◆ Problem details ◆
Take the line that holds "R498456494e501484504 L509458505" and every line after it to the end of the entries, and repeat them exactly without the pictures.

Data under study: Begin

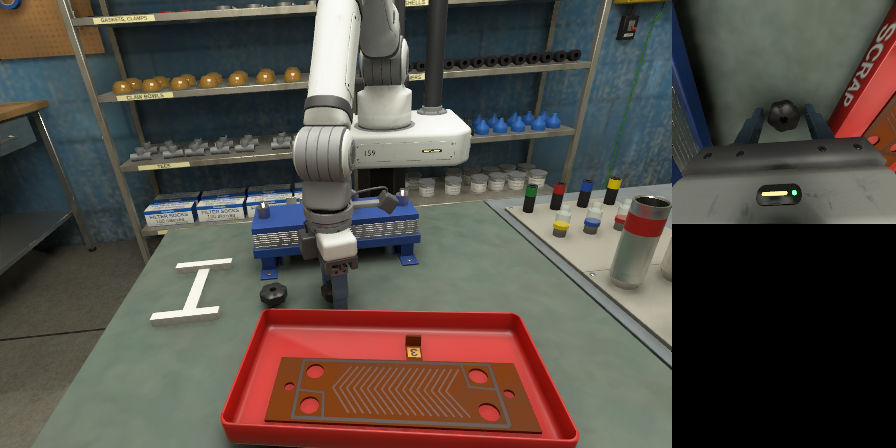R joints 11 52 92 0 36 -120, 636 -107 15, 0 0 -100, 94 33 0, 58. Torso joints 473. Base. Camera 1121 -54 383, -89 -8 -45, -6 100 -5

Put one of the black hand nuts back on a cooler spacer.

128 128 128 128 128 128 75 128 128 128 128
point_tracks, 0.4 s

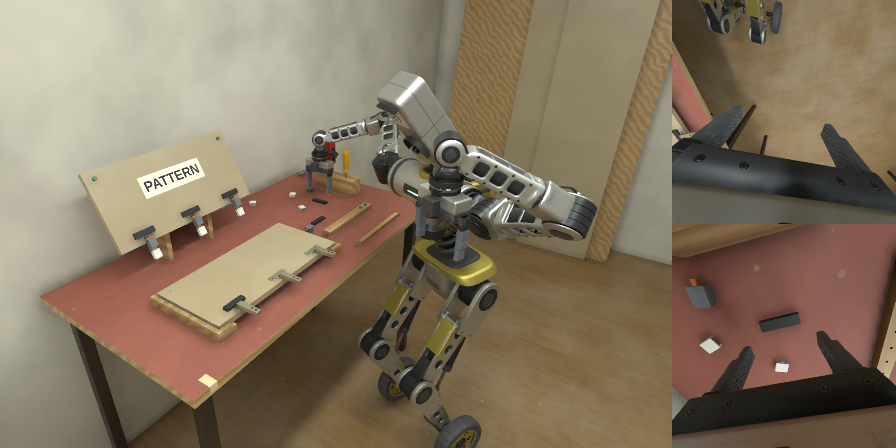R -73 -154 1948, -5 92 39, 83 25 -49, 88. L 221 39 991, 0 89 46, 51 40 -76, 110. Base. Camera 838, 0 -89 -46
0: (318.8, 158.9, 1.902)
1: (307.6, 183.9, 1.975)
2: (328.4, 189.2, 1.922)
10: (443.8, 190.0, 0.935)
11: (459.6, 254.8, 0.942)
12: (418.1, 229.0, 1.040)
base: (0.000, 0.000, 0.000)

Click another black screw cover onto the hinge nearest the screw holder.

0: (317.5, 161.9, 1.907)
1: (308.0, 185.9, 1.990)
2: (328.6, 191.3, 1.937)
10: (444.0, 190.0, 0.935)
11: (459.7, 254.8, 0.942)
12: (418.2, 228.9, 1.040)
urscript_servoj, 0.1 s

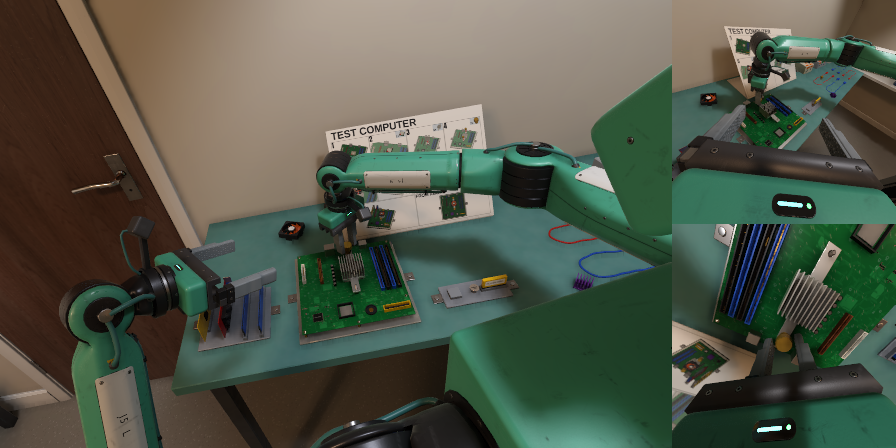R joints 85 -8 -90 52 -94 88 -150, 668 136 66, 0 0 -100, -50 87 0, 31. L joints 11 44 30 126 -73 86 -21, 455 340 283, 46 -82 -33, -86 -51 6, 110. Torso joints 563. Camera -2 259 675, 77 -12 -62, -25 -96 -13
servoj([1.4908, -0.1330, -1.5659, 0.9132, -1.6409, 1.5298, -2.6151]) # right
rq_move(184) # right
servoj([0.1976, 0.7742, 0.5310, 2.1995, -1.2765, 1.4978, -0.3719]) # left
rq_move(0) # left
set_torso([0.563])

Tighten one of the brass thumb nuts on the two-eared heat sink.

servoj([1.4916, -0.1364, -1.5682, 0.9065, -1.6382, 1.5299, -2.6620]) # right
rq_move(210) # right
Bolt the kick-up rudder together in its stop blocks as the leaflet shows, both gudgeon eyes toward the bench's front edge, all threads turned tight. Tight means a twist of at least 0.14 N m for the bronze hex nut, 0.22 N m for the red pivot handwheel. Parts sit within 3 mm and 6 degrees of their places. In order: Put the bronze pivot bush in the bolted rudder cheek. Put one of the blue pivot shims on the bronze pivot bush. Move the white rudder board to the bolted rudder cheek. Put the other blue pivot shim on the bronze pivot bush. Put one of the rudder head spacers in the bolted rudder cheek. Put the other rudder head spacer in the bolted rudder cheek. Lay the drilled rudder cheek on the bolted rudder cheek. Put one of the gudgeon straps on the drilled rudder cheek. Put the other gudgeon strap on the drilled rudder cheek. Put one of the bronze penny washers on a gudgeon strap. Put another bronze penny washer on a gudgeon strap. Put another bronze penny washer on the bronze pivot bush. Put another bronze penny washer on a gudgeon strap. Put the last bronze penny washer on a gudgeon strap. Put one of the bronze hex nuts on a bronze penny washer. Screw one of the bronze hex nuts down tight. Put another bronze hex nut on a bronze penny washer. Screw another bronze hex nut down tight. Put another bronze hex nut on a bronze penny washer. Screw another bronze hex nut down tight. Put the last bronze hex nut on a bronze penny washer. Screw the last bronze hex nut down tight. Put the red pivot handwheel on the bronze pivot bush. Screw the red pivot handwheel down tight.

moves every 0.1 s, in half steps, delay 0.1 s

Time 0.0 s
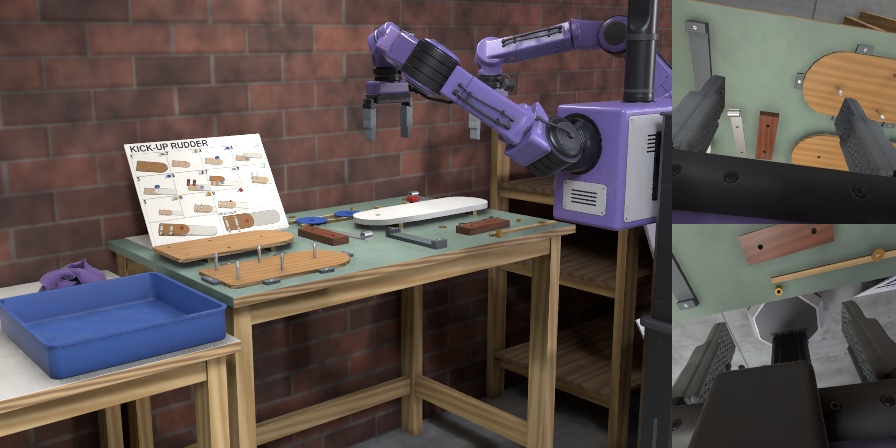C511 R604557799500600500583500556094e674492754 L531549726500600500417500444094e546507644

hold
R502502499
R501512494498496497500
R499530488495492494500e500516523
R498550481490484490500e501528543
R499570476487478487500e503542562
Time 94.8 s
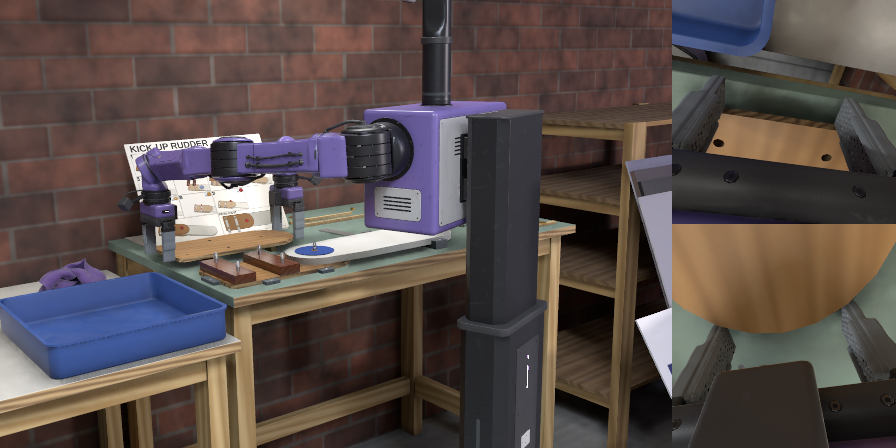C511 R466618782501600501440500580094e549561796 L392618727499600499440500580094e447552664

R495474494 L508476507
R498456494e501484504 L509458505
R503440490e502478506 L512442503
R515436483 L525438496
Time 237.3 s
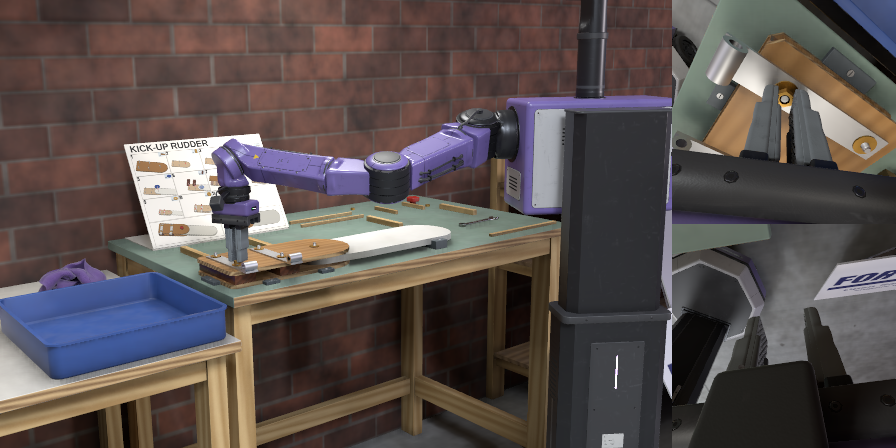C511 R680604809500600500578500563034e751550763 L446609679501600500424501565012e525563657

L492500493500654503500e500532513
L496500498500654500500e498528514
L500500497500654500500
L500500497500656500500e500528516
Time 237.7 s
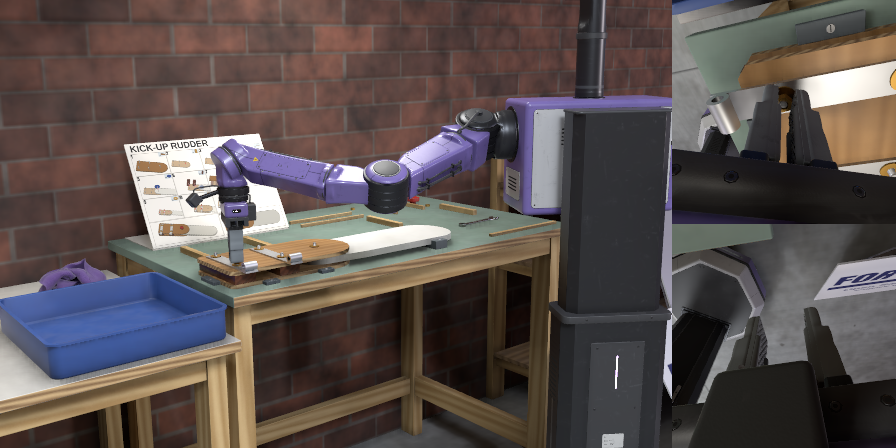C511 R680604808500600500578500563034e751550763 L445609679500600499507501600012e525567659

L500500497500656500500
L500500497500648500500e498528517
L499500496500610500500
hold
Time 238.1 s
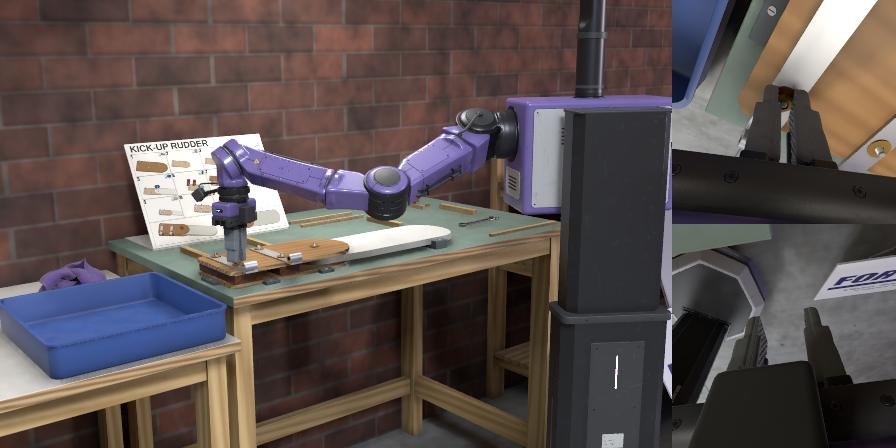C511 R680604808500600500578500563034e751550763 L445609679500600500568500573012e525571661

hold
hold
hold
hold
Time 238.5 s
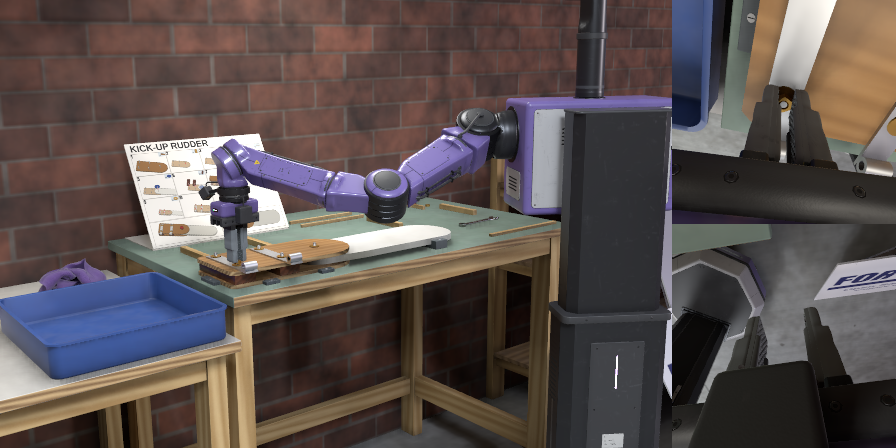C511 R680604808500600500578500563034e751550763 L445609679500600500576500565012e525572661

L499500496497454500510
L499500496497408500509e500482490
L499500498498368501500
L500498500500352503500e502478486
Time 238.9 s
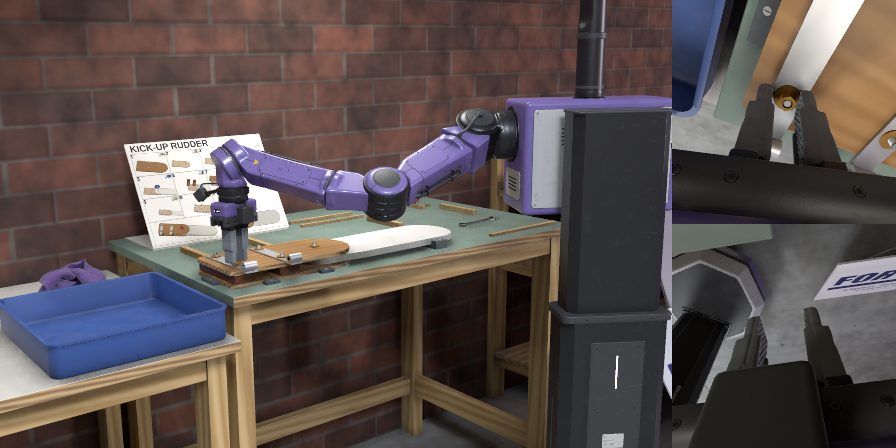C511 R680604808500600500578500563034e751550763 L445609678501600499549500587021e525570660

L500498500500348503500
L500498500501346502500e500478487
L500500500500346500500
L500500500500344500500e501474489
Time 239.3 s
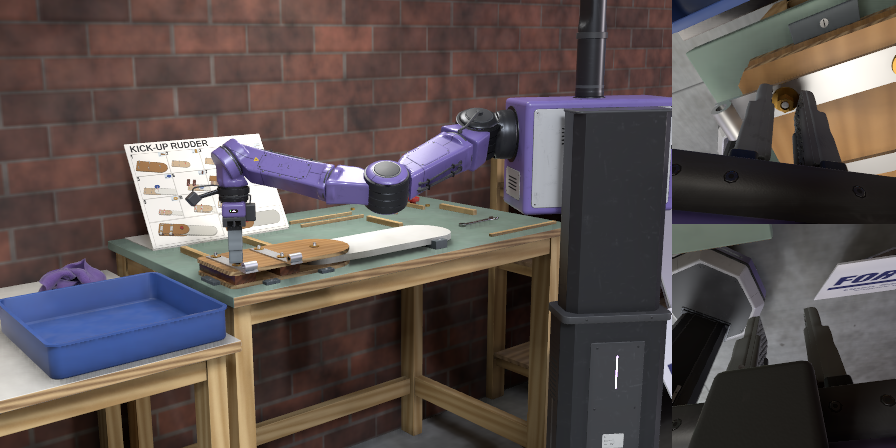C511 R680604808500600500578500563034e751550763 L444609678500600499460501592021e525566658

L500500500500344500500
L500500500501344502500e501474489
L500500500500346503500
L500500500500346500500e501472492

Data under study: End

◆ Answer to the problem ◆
R498456494e501484504 L509458505
R503440490e502478506 L512442503
R515436483 L525438496
Time 237.3 s
C511 R680604809500600500578500563034e751550763 L446609679501600500424501565012e525563657

L492500493500654503500e500532513
L496500498500654500500e498528514
L500500497500654500500
L500500497500656500500e500528516
Time 237.7 s
C511 R680604808500600500578500563034e751550763 L445609679500600499507501600012e525567659

L500500497500656500500
L500500497500648500500e498528517
L499500496500610500500
hold
Time 238.1 s
C511 R680604808500600500578500563034e751550763 L445609679500600500568500573012e525571661

hold
hold
hold
hold
Time 238.5 s
C511 R680604808500600500578500563034e751550763 L445609679500600500576500565012e525572661

L499500496497454500510
L499500496497408500509e500482490
L499500498498368501500
L500498500500352503500e502478486
Time 238.9 s
C511 R680604808500600500578500563034e751550763 L445609678501600499549500587021e525570660

L500498500500348503500
L500498500501346502500e500478487
L500500500500346500500
L500500500500344500500e501474489
Time 239.3 s
C511 R680604808500600500578500563034e751550763 L444609678500600499460501592021e525566658

L500500500500344500500
L500500500501344502500e501474489
L500500500500346503500
L500500500500346500500e501472492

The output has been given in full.